Right now I have two small recently-fed orange cats soundly asleep on my lap. The comfort derived from this state of being stands in sharp contrast to a week of chaos in the immediate, local, regional, and national levels, as the banshee/specter/mummy hybrid which is 2020 refuses to let go of the flow of history and is increasingly infecting 2021 with its fatal toxins. We can only hope that with the turning of the Lunar New Year things will start to look up.
An interesting mix of reading material arrived this past week at the Library of Winkelman Abbey.
On the left is the new release from Two Lines Press, Rabbit Island, which was written by Elvira Navarro and translated from the Spanish by Christina McSweeney. This specific book came in a subscriber-only boxed editing wrapped in white faux-rabbit fur. I love it!
Second from left is The Rage of Dragons by Evan Winter, which I ordered from the best bookstore in Grand Rapids, Books and Mortar.

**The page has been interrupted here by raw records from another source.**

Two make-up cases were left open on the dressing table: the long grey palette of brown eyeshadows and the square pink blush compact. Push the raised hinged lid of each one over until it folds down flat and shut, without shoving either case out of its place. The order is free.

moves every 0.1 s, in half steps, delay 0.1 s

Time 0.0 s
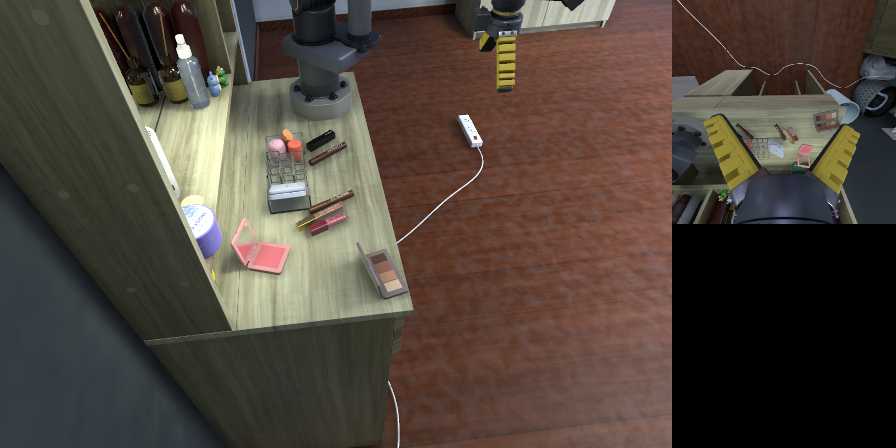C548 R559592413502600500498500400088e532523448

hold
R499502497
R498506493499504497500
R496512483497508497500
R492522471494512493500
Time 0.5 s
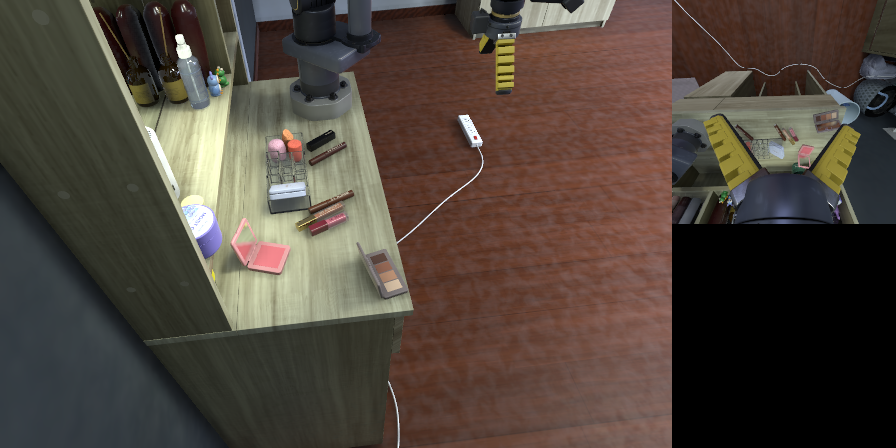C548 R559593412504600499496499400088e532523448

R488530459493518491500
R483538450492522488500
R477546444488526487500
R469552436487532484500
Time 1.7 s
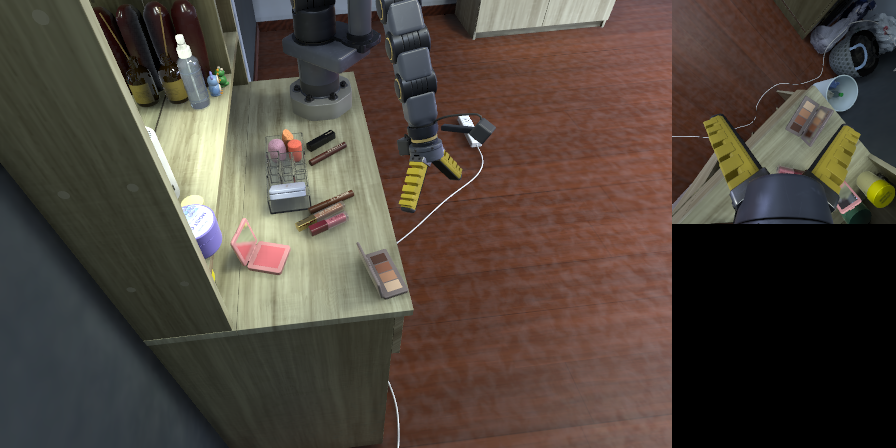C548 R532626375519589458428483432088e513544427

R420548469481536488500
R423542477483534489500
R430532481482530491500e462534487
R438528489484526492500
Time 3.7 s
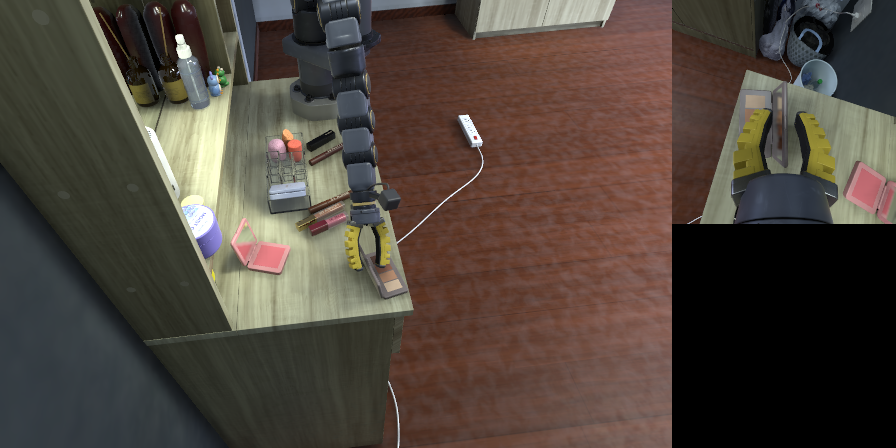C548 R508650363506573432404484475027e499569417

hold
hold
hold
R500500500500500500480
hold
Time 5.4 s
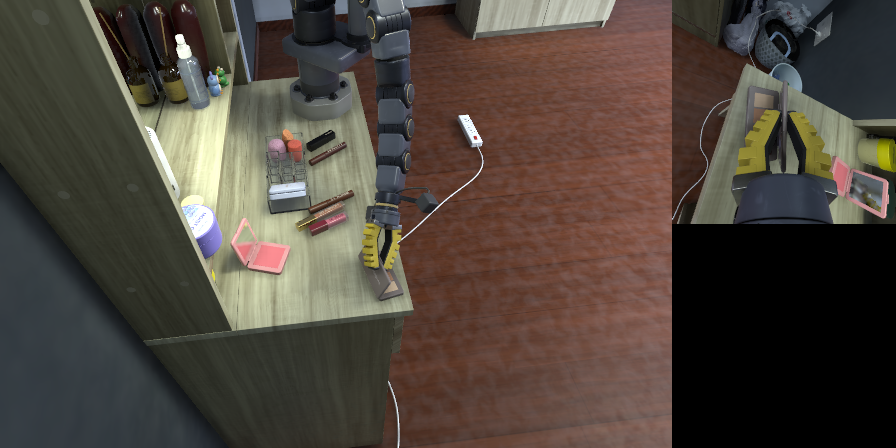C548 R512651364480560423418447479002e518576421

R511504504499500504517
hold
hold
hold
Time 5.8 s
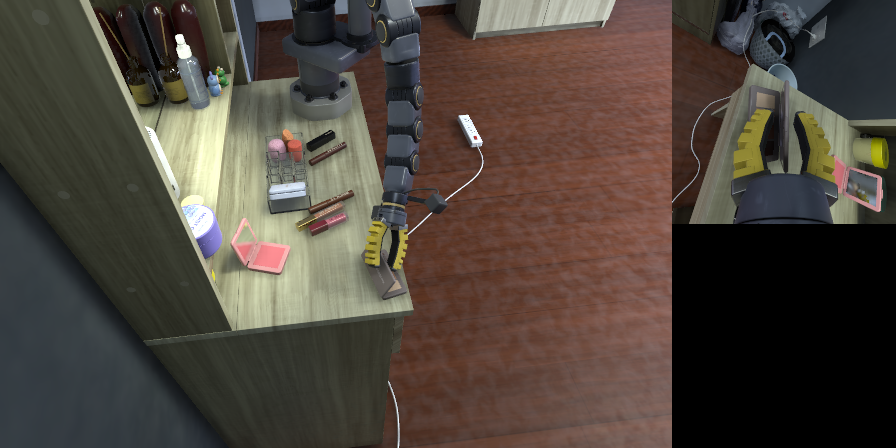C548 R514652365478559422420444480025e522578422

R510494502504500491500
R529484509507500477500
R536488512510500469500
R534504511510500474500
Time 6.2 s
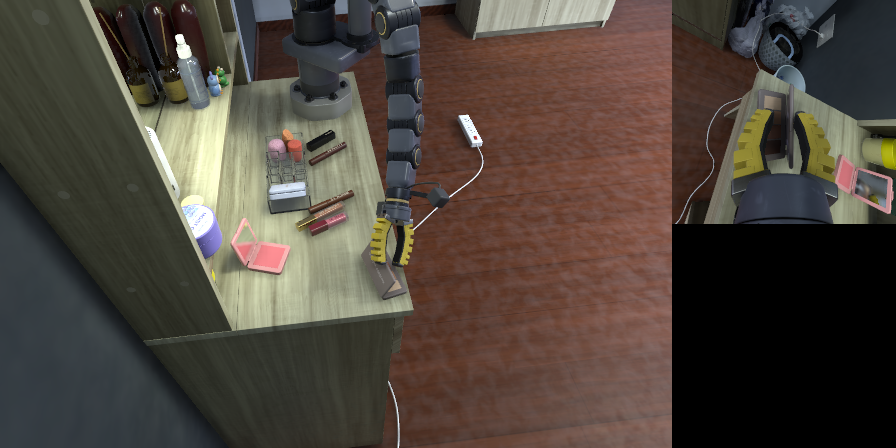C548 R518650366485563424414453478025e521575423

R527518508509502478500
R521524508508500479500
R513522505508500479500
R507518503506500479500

Third in is David Graeber’s Debt: The First 5,000 Years, also arriving courtesy of Books and Mortar. I ordered this after receiving from Semiotext(e) The Making of the Indebted Man and Governing By Debt, both by Maurizio Lazzarato. This line of study follows the recent forays into the varying aspects of carceral capitalism, and the racist roots, trunk, branches, twigs, leaves and fruits of America, from its first day to the eternal now.
On the right is the January 2021 issue of Poetry Magazine, which arrives a week after the February 2021 issue of Poetry Magazine. Such is the nature of the postal system here in the 2020s.
In reading news, after six weeks (and about 30 years) I finally finished The Brothers Karamazov. This is a big deal because I have attempted to read it at least twenty times since my first Russian Studies class back in September of 1990. The farthest in I made it before 2021 was about a hundred pages. I guess my attention span is finally long enough to tackle 800-page books written in the 1800s.
Then again, I read Anna Karenina back in the mid- 1990s.
I am also close to the end of John Giorno’s Great Demon Kings, and will likely finish it on Monday. The writing is a little uneven, but the story of Giorno’s life is fascinating, and his view into the art and writing scenes in the fifties, sixties and seventies is both remarkable and valuable.
With these books out of the way, I think I will read short book for the next couple of months. Like, nothing longer than about 250 pages. And given the density of Dostoyevsky’s prose, one Brothers Karamazov if equal to about a dozen of any novel written in the past 50 years.
In writing news, I have written drafts of a poem or two, which is the most creative work I have done since early November 2020. Feels pretty good.